En busca del tiempo perdido

Nuestra convicción moderna de que el tiempo es un vector de un solo sentido y de que el pasado se ha perdido de forma irrecuperable representa una ruptura con este último. Las primeras sociedades y culturas estaban impregnadas de los espíritus de sus antepasados y de la práctica de los antiguos rituales que entretejían a los vivos, a los muertos y a los que todavía no habían nacido en una trama temporal unificada que hacía que se difuminaran los conceptos de pasado, presente y futuro. El concepto budista del sati suele traducirse como “conciencia pura”, es decir, estar atento únicamente al Ahora; en realidad, significa algo más cercano a “memoria del presente”, es decir, la conciencia del momento presente desde un punto de observación externo. La idea ghanesa del sankofa, simbolizada generalmente mediante un pájaro que mira hacia atrás, es un recordatorio para seguir avanzando y, asimismo, para no perder de vista el pasado. En la mitología nórdica, Ygdrassil, el Árbol del Mundo que sostiene el cosmos, es mantenido por tres mujeres, las misteriosas nornas, llamadas Urðr, Verðandi y Skuld, cuyos nombres –interpretados en ocasiones como Pasado, Presente y Futuro– significan literalmente Destino, Devenir y Necesidad, lo cual sugiere una extraña concepción circular del tiempo, en la que el futuro está arraigado en el pasado. Todos los días, las nornas nutren el árbol con agua del pozo sagrado, cuyas aguas son antiguas, y recitan el Orlog, las leyes eternas que siempre han gobernado el mundo: ambos actos encarnan la idea nórdica del wyrd, es decir, el poder del pasado sobre el presente [el destino].
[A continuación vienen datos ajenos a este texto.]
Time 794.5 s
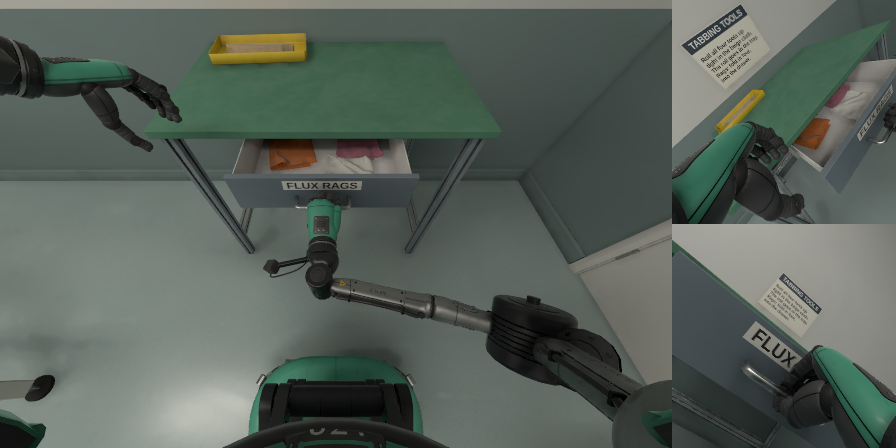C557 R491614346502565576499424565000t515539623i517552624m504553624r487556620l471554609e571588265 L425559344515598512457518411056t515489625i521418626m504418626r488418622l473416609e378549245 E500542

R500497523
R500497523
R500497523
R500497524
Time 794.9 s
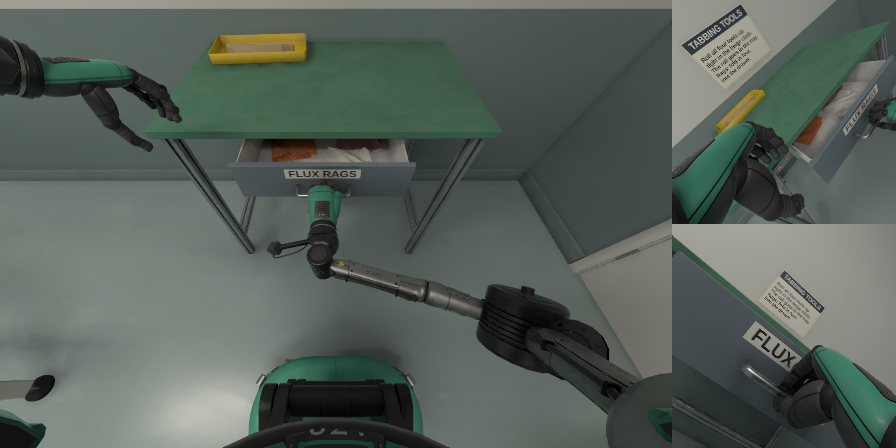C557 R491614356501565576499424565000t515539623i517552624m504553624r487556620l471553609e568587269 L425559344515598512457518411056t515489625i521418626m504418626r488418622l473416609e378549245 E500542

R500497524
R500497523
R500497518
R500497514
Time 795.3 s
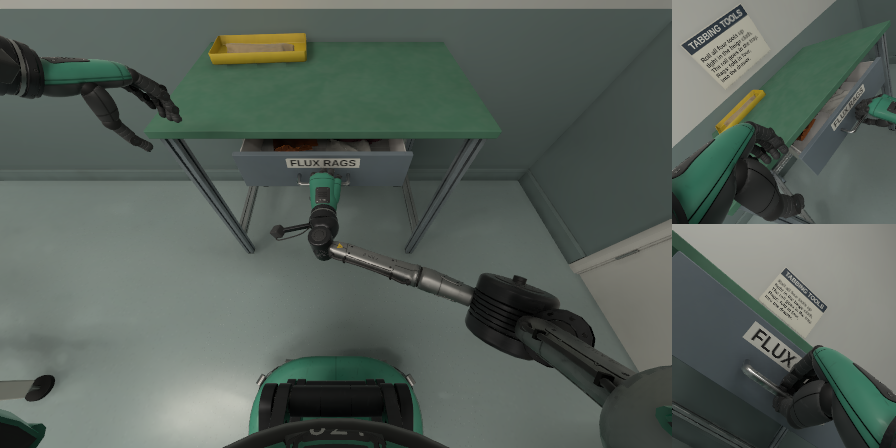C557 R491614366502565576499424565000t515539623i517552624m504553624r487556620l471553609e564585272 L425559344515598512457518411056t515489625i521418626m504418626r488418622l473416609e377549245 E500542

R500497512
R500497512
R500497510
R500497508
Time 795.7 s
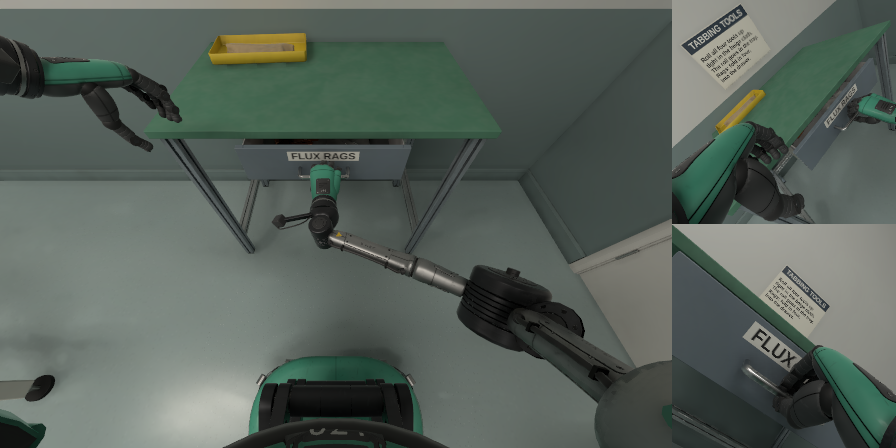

En muchos sentidos, la geología consiste en entender el wyrd: la manera como las historias secretas del pasado sostienen el mundo, nos envuelven en el presente y establecen nuestro camino hacia el futuro. El pasado no se ha perdido; en realidad, está presente de manera palpable en las rocas, los paisajes, las aguas subterráneas, los glaciares y los ecosistemas. 

Al igual que nuestra experiencia en una gran ciudad se enriquece con la comprensión del contexto histórico de su arquitectura, existe una profunda satisfacción en el reconocimiento de los “estilos” distintivos de los periodos geológicos del pasado; además, nosotros también moramos en el tiempo geológico.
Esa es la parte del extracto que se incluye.